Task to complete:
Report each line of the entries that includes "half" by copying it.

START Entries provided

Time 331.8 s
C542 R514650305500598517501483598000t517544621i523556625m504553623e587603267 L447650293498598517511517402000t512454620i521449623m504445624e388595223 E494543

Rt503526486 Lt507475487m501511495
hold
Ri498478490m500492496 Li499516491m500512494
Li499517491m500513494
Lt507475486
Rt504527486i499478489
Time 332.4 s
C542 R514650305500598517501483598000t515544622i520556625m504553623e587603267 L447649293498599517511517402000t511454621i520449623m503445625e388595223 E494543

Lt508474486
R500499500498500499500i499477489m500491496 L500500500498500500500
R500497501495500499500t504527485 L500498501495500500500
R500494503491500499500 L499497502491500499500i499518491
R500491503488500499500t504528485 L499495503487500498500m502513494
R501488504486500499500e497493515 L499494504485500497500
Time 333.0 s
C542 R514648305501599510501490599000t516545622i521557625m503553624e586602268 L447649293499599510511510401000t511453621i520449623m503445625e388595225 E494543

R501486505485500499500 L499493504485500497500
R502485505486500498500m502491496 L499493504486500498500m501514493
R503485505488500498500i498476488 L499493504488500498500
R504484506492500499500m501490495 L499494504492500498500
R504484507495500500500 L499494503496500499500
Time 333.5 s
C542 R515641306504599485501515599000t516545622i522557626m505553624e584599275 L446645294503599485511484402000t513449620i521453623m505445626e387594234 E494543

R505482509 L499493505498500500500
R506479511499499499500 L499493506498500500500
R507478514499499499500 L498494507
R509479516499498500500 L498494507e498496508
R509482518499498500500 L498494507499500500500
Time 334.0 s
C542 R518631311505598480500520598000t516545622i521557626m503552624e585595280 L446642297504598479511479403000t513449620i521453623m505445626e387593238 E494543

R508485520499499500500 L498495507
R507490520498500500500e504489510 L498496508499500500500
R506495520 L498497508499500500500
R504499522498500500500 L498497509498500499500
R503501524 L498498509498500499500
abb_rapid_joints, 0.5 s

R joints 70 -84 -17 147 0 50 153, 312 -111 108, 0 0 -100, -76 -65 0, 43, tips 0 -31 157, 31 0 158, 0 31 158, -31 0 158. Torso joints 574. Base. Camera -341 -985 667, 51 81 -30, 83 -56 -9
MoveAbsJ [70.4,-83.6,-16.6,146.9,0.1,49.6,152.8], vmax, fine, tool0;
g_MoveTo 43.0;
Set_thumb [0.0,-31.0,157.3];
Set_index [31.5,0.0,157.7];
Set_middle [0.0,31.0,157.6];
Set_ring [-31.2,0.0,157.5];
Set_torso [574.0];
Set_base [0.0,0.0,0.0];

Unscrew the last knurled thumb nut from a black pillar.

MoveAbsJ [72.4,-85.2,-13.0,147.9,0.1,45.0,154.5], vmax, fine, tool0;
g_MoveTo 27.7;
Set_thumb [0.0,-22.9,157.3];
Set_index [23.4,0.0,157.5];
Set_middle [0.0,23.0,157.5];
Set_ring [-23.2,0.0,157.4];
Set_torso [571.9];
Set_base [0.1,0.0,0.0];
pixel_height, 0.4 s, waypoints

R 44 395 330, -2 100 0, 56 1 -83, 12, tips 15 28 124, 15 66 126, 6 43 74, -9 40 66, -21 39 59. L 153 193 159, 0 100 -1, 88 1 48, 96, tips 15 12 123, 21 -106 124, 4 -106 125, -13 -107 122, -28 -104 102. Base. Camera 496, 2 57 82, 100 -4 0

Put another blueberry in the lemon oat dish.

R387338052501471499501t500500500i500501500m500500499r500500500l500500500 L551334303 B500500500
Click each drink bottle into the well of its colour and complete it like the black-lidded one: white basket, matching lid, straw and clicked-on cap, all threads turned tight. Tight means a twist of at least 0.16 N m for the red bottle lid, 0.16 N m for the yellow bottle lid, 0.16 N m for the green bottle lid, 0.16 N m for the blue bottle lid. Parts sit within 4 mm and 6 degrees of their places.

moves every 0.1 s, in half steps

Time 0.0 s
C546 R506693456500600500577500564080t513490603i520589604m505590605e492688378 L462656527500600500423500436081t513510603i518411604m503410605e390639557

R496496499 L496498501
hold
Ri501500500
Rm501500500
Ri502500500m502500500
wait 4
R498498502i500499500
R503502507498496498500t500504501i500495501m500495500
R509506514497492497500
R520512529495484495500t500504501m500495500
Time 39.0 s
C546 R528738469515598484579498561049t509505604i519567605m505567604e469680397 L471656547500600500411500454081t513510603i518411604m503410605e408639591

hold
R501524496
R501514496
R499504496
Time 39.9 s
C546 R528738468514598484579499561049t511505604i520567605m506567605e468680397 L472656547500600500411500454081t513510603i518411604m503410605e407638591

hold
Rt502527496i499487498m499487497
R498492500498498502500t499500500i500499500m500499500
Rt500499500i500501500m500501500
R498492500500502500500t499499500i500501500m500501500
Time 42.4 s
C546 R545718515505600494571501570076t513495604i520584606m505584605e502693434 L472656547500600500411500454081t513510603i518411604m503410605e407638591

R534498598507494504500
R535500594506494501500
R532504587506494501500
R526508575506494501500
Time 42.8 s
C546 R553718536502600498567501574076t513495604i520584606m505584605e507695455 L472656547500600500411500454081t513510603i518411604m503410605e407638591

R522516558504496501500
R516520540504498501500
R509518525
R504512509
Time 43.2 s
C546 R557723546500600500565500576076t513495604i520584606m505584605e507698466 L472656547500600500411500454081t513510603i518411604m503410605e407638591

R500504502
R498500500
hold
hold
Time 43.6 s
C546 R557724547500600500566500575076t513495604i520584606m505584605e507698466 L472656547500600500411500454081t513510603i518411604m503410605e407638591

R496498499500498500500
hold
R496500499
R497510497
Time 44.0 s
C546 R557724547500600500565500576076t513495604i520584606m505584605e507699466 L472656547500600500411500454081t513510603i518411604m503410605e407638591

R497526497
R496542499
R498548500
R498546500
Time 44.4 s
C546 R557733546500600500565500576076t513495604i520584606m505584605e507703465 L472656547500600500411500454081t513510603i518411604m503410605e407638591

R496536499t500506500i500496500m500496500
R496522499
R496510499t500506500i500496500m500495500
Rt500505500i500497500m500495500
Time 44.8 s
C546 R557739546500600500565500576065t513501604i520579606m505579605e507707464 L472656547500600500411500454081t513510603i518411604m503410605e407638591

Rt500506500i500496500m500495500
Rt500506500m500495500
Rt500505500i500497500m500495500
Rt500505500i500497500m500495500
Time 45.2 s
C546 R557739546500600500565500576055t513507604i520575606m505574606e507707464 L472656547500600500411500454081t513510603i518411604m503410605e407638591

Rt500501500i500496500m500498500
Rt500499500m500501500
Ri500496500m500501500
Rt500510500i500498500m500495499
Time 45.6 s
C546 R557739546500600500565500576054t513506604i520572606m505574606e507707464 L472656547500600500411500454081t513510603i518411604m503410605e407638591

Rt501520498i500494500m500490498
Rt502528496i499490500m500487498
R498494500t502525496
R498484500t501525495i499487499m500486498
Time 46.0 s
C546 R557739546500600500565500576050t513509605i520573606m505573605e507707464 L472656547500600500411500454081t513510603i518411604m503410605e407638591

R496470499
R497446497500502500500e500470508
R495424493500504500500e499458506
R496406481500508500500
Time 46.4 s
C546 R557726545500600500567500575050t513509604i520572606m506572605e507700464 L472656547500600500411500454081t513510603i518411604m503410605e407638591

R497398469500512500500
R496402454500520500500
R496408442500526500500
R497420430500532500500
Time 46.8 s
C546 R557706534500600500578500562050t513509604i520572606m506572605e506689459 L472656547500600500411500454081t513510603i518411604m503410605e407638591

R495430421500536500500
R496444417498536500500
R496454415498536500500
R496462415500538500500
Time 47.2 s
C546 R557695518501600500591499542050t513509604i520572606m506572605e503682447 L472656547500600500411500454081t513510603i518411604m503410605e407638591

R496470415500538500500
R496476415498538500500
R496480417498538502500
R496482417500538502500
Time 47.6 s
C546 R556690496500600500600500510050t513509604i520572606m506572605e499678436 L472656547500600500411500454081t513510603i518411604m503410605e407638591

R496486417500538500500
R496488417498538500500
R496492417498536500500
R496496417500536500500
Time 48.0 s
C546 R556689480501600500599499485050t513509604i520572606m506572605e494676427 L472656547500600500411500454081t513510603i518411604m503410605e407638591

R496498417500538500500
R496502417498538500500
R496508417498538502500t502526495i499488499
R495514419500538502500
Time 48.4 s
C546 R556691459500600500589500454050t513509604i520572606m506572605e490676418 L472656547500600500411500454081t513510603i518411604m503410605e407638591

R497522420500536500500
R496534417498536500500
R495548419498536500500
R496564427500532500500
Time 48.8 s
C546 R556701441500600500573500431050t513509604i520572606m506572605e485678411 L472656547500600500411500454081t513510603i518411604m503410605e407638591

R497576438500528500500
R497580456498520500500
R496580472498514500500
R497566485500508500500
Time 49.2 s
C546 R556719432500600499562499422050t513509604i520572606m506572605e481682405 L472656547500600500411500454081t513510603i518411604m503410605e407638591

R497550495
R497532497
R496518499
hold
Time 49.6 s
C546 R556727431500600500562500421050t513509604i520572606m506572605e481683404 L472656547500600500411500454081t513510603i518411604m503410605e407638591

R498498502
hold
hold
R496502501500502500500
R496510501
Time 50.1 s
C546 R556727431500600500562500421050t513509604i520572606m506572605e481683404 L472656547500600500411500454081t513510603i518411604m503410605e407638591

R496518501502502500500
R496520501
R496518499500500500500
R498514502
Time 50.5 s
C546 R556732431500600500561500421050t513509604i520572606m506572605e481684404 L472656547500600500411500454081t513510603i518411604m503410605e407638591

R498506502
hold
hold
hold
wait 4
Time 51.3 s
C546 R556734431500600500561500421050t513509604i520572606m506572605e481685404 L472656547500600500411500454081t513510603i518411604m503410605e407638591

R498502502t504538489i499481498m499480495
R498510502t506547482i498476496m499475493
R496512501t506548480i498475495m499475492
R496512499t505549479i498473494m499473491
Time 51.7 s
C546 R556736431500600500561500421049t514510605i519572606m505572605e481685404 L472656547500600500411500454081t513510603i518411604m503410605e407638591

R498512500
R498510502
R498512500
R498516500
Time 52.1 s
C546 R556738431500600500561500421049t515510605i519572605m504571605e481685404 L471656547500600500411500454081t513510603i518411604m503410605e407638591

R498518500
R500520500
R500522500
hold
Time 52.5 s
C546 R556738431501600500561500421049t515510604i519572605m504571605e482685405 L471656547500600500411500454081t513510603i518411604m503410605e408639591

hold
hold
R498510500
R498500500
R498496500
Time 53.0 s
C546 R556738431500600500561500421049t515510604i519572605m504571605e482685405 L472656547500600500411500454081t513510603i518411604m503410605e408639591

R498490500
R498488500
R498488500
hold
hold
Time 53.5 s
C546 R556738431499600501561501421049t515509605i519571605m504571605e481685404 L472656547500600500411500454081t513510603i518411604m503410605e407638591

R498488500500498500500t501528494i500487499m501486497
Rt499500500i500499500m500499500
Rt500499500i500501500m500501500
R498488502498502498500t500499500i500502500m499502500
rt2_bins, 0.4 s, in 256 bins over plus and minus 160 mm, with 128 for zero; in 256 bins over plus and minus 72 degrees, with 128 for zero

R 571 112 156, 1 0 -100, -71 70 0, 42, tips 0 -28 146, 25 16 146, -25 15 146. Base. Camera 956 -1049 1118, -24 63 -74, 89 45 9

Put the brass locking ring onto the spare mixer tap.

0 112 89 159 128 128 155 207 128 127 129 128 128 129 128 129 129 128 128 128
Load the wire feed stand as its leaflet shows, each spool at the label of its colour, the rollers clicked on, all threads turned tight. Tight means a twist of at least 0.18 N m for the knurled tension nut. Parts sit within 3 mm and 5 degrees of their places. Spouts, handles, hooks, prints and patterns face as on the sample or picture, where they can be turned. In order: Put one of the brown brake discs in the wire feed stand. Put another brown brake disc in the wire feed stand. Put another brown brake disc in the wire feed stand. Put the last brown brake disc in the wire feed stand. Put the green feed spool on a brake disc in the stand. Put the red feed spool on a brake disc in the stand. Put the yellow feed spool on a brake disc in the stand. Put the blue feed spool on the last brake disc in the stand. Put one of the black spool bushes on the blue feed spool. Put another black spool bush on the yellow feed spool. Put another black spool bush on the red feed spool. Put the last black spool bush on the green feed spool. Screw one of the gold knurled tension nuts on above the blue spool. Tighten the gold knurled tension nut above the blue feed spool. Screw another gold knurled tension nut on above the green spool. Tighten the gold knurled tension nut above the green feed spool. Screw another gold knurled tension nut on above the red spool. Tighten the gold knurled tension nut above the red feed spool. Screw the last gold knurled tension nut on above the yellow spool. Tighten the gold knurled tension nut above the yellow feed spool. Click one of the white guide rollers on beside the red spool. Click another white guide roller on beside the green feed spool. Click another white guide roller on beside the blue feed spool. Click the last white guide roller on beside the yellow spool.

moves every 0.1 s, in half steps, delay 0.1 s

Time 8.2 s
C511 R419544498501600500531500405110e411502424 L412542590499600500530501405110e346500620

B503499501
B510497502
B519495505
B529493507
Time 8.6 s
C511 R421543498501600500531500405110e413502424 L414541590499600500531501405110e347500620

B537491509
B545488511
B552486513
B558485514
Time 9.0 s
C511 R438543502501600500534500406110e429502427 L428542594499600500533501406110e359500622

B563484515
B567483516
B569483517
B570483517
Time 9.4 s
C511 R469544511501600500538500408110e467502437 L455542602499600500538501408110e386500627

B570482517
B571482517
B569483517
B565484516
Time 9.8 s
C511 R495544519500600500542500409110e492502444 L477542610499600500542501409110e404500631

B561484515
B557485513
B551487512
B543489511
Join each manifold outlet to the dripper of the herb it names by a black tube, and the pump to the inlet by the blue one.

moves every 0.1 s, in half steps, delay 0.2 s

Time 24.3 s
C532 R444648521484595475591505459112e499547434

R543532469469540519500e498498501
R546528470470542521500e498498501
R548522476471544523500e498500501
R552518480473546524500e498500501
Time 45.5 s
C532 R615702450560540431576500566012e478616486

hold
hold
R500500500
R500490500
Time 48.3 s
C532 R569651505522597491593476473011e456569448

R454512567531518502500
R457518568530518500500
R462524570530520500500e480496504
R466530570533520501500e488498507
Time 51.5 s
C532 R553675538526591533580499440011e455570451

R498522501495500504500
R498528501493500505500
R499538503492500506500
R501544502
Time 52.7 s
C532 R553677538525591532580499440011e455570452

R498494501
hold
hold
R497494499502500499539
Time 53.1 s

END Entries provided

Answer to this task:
moves every 0.1 s, in half steps
moves every 0.1 s, in half steps, delay 0.1 s
moves every 0.1 s, in half steps, delay 0.2 s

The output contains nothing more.